7.  Charging Order Protection: Creditors are normally restricted to obtaining relief against members of an LLC through what is known as a charging order. This means that the creditor can get an order requiring the LLC to pay the creditor any distributions that would otherwise be made by the LLC to the judgment debtor member whose interest is being charged. This remedy precludes a judgment creditor of a member from obtaining a seizure and forced sale of the debtor-member’s interest in the LLC. The charging order remedy is often times the exclusive remedy available to the creditor and provides substantial asset protection for LLC owners.

A charging order limits the creditor exclusively to collecting income or distributions which the LLC assets might provide to a member, but under most circumstances the LLC manager has discretion and can choose to withhold such distributions. Stated another way, a creditor who has obtained a charging order only has the right to receive distributions from the entity when and if such distributions are made to the members, even though the LLC itself may have substantial income.

8.  Holding Real Estate in the LLC:   If the primary purpose of the LLC is to hold title to real estate investments the members will need to deed or convey the real property to the LLC by means of a formal, recorded deed. All of the rents with respect to the real property should be deposited in the LLC bank account and all expenses with respect to the property should be paid from the LLC bank account. All contracts with respect to the real property and service arrangements should be exclusively in the name of the LLC.

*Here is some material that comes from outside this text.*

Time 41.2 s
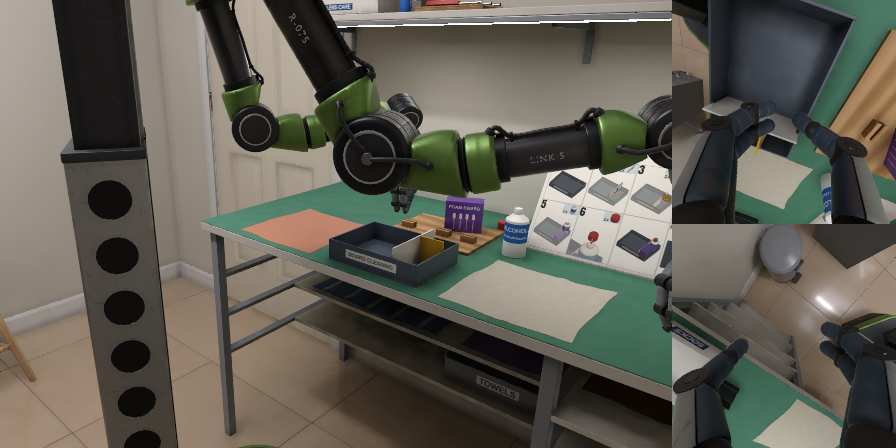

9.  Examples:   The following are some examples of when and why a LLC might be wisely selected:

  1. Jean Simon is a widow who in addition to her residence owns a four-plex in Chesapeake, Virginia. She is concerned about potential liability above and beyond her insurance coverage and has elected to place the four-plex into an LLC of which she is the single member. She treats it as a disregarded entity for tax purposes and all of the tax and accounting are reported on her individual tax return.
  2. Dave Carson, his brother Bill and their friend, Richard, each own a one-third interest in a small shopping center in Virginia Beach, Virginia. They have created an LLC in which to hold title to the shopping center so as to protect their respective personal assets from any claims with respect to the shopping center. All three of them participate equally in the LLC which is member-managed by the three of them and they treat it as a partnership for tax purposes. The LLC files a partnership return; Dave, Bill and Richard each receive a K-1, which they use to prepare their individual tax returns.
  3. Ron Tolberg, owns a 25% interest in a 76 unit apartment building which he manages in Norfolk, Virginia. The other 75% is owned by various members of Ron’s family and by some friends. Ron and the other members have placed the apartment complex into a manager-managed LLC to provide Ron greater flexibility in his management duties and responsibilities. The LLC reports its taxes as a partnership and Ron and all the other members receive K-1s for their shares of profits.       Ron also receives a salary or guaranteed payment as manager which is paid to him as an expense before there is a division of profits.
  4. LLCs can be used to operate any retail or other business in situations where limited liability and the flexibility of the LLC is desirable.

Establishing an entity for your business requires that a number of management and tax issues are addressed in each unique situation. For that reason, you should always engage the services of an attorney to determine which, if any, legal solutions are right for you. 

This article is intended only for the purpose of providing general information and does not constitute legal advice. By providing this information we are not establishing an attorney-client relationship and anything contained in this article should be construed to necessarily be applicable to your unique situation.